Мысленно воображаю их затянутыми в серо-голубые мундиры с крестами под двойными подбородками, с вскинутыми кверху левыми руками для приветствия «Хайль Гитлер», и мне становится жутко.
Все они решили, что их сейчас схватят и будут расстреливать.
— Раненых мы лечим... Здесь будет размещен советский госпиталь... Соблюдайте спокойствие... — сказал я по-немецки.
Что-то упало на пол, зазвенев. Это офицер, захлопнувший двери, уронил нож. Что он намеревался сделать: покончить с собой? Наброситься на меня? Его единственный глаз смотрел широко.
— Где ваши врачи? — спросил я.
Одноглазый офицер глухо ответил:
— Ушли. У нас нет врачей.
Это прозвучало символически.
Кто эти люди? И люди ли они? В природе происходит ряд повышений. Камни становятся растениями, растения — животными, животные — людьми, а люди — богами. Эти строки встретились мне в «Путевых картинах» Генриха Гейне. Те, кто лежат в этой палате, обратили себя в животных. Это — гестаповцы, эсэсовцы, штурмбанфюреры. Выжженная земля — это их тактика! И сыпной тиф в Междуречье — тоже. И освенцимы — тоже...
Возвращаюсь к двери. Под ногами неприятно громко поскрипывает паркет. Меня провожают угрюмые, тяжелые, мутные взгляды.
Вот он, смертельно раненный зверь в своем логове!
На лестнице преградила путь полька монашка. Она работала здесь санитаркой.
— Пане доктоже, я хочу вам кое-что показать... Идемте!
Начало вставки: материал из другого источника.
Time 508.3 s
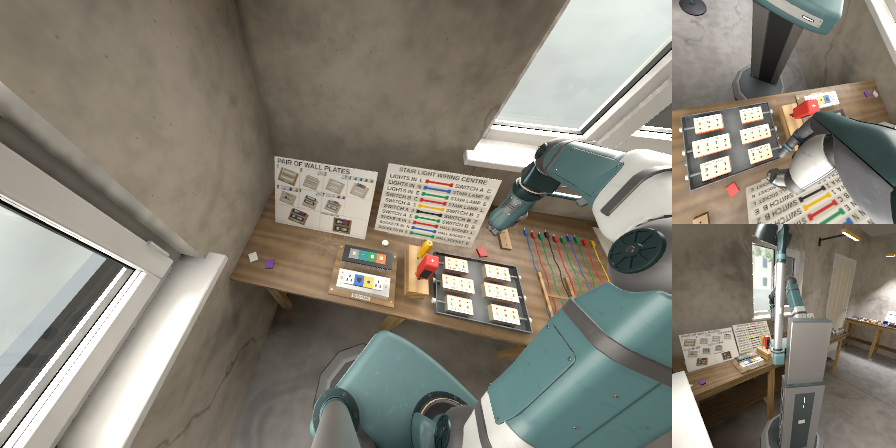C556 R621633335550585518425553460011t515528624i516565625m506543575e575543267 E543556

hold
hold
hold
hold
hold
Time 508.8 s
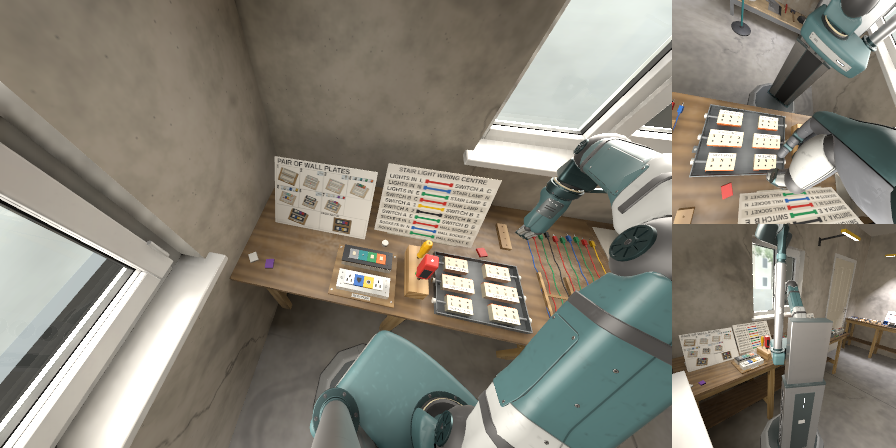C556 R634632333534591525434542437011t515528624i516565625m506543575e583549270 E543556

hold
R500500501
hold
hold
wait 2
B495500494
Она оглядывалась и тянулась к моему уху.
— Глаза... Мертвые глаза... — добавила она шепотом. С ума сошла эта женщина!.. О каких глазах она толкует?
В это время во дворе, куда я спускался по лестнице, промелькнули Лазарев и Каршин. Я окликнул их.
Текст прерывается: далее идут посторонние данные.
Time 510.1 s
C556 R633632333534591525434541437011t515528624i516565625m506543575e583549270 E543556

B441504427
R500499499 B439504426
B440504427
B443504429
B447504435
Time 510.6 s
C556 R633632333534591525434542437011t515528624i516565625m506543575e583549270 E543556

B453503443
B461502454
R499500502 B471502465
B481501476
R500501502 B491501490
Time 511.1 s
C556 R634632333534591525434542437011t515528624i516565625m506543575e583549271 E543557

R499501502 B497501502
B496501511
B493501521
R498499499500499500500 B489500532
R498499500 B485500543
— Послушайте, что говорит эта женщина. О каких-то мертвых глазах...
Полька снова повторила свою неясную фразу — «Мертвые глаза» — и повела нас на третий этаж.
Подобрав юбки, она торопливо поднималась по лестнице.
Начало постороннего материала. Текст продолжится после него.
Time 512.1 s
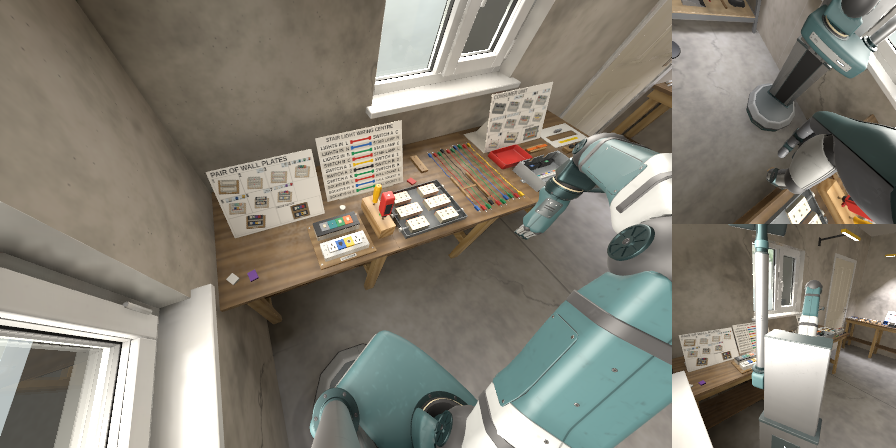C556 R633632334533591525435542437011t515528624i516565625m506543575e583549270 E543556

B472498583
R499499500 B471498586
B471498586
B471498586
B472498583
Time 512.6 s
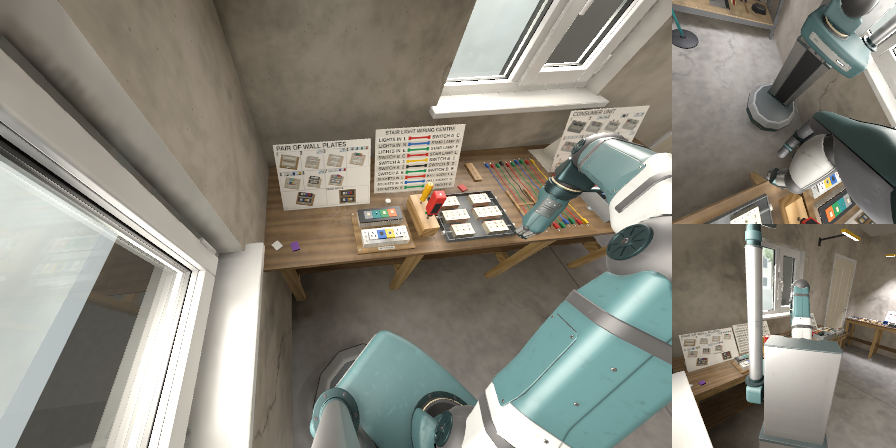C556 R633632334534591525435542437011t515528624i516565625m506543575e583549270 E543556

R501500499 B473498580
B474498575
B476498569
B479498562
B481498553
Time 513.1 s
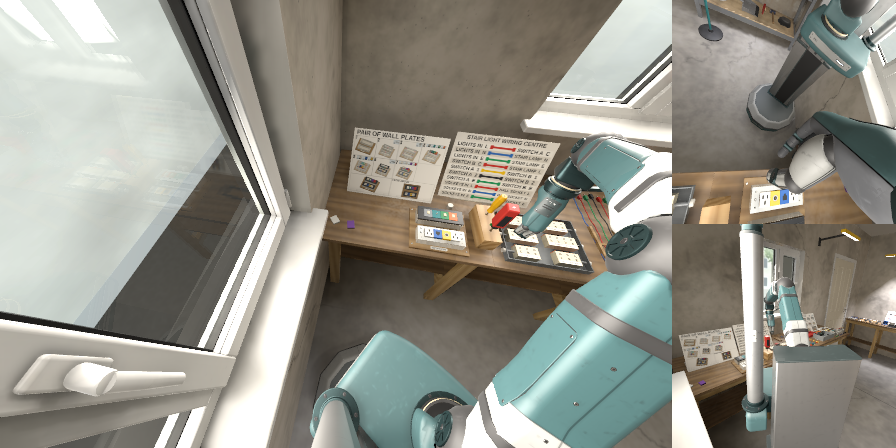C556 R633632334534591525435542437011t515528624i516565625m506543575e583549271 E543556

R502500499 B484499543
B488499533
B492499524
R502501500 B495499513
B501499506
По дороге я рассказал Лазареву об офицерском глазном отделении. О ноже, оброненном офицером.
«Не думай, что лошадь не лягнет, а собака не укусит», — упрекнул меня Лазарев за то, что я в одиночку осматривал больницу.
Монашка распахнула двери. Мы вошли в узкую комнату, заставленную стеклянными шкафами и холодильниками. Густо пахло формалином.
Один из холодильников полька открыла. Оттуда она извлекла банку с законсервированными глазными яблоками.
— Я видела, как это делали. Иезус-Мария, это было страшно.
Банка в руках монашки плясала.
— Черт возьми, да говорите же, наконец, что вы видели и что это все означает? — заорал Лазарев.